A palavra neurodivergência ganhou espaço crescente nos últimos anos. Redes sociais, ambientes corporativos e debates educacionais passaram a discutir diferentes formas de funcionamento cognitivo com mais frequência. Alexandre Costa Pedrosa acompanha essa transformação e observa que a sociedade começou a questionar antigos padrões rígidos de comportamento e aprendizagem.
Durante décadas, características ligadas ao TDAH, TEA e superdotação eram frequentemente interpretadas apenas como problemas disciplinares ou dificuldades sociais.
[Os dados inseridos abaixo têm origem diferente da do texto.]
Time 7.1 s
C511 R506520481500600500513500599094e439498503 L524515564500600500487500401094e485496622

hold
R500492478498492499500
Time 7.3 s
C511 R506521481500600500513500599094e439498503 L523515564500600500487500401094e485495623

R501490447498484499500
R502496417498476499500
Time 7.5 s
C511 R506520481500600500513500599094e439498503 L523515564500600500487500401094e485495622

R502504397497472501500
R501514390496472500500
Hoje, especialistas defendem abordagens mais amplas e individualizadas. Esse movimento ampliou diagnósticos, fortaleceu debates sobre inclusão e modificou a percepção pública sobre diversidade neurológica.
O que significa ser neurodivergente?
O termo neurodivergência descreve formas de funcionamento cerebral consideradas diferentes do padrão predominante. Isso inclui condições como transtorno do espectro autista, TDAH, dislexia e altas habilidades. Segundo Alexandre Costa Pedrosa, o conceito ganhou força justamente por propor uma visão menos estigmatizante sobre diferenças cognitivas.
A ideia não envolve romantizar dificuldades, mas reconhecer que cérebros funcionam de maneiras distintas. Essa mudança de perspectiva influenciou educação, mercado de trabalho e saúde mental.
Por que as empresas passaram a discutir inclusão cognitiva?
Ambientes corporativos começaram a perceber que diversidade intelectual pode favorecer criatividade, inovação e resolução de problemas. Alexandre Costa Pedrosa observa que profissionais neuroatípicos frequentemente apresentam habilidades analíticas, hiperfoco e percepção detalhada em determinadas funções.
Apesar disso, muitos ainda enfrentam dificuldades em processos seletivos excessivamente padronizados. O debate atual busca criar ambientes mais adaptáveis e menos dependentes de padrões sociais rígidos.

Como a internet influenciou esse debate?
As plataformas digitais ampliaram o acesso à informação sobre saúde mental e neurodesenvolvimento. Muitas pessoas passaram a reconhecer comportamentos próprios ao consumir conteúdos educativos.
Alexandre Costa Pedrosa destaca que esse fenômeno aumentou o interesse por avaliações clínicas e discussões sobre inclusão. Ao mesmo tempo, especialistas alertam para riscos de autodiagnósticos superficiais. A informação online ajuda na conscientização, mas não substitui acompanhamento profissional adequado.
A diversidade cognitiva passou a ocupar espaço social maior
As discussões sobre neurodivergência revelam mudanças importantes na forma como a sociedade interpreta comportamento humano. Alexandre Costa Pedrosa entende que compreender diferenças cognitivas exige informação, empatia e disposição para abandonar estereótipos antigos. Mais do que criar rótulos, o desafio atual envolve construir ambientes sociais, profissionais e educacionais capazes de acolher diferentes formas de pensar e interagir.